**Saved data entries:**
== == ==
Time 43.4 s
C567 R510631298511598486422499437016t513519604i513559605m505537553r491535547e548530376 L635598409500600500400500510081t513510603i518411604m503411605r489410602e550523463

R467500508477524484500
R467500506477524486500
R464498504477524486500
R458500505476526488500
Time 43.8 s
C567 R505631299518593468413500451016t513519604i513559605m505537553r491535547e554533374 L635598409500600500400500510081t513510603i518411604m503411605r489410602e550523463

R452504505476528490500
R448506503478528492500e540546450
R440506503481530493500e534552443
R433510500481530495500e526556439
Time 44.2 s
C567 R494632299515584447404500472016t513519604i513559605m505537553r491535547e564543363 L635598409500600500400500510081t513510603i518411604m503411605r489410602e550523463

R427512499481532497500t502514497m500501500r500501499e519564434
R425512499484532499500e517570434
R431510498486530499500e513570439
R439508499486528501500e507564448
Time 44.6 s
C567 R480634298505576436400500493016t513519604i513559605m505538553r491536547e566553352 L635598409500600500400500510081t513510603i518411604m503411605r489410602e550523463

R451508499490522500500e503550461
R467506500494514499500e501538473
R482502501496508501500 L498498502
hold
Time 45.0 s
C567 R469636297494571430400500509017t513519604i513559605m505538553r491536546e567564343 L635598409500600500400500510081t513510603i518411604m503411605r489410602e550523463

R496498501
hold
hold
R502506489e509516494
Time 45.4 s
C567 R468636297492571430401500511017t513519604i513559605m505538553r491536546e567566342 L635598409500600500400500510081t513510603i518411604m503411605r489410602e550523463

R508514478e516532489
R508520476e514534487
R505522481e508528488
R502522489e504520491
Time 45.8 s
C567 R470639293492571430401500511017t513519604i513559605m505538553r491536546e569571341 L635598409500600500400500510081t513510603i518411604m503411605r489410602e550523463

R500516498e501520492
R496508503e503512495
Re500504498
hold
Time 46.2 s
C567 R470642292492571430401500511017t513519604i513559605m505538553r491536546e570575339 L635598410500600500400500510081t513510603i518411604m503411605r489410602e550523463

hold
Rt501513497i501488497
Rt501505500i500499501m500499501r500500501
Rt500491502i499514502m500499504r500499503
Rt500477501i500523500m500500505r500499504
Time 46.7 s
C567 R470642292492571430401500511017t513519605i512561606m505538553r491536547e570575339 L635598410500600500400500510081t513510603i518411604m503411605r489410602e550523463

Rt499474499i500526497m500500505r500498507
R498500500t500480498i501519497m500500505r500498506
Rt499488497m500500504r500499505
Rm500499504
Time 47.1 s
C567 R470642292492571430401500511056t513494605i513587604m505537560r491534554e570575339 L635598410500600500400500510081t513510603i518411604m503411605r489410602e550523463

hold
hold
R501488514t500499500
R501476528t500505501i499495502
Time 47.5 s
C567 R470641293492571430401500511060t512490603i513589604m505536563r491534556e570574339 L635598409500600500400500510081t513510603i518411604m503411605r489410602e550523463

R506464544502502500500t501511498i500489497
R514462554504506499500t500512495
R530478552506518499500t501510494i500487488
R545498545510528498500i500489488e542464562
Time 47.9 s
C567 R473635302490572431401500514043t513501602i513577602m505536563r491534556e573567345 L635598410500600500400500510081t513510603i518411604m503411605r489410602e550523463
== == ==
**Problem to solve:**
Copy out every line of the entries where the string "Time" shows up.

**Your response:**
Time 43.4 s
Time 43.8 s
Time 44.2 s
Time 44.6 s
Time 45.0 s
Time 45.4 s
Time 45.8 s
Time 46.2 s
Time 46.7 s
Time 47.1 s
Time 47.5 s
Time 47.9 s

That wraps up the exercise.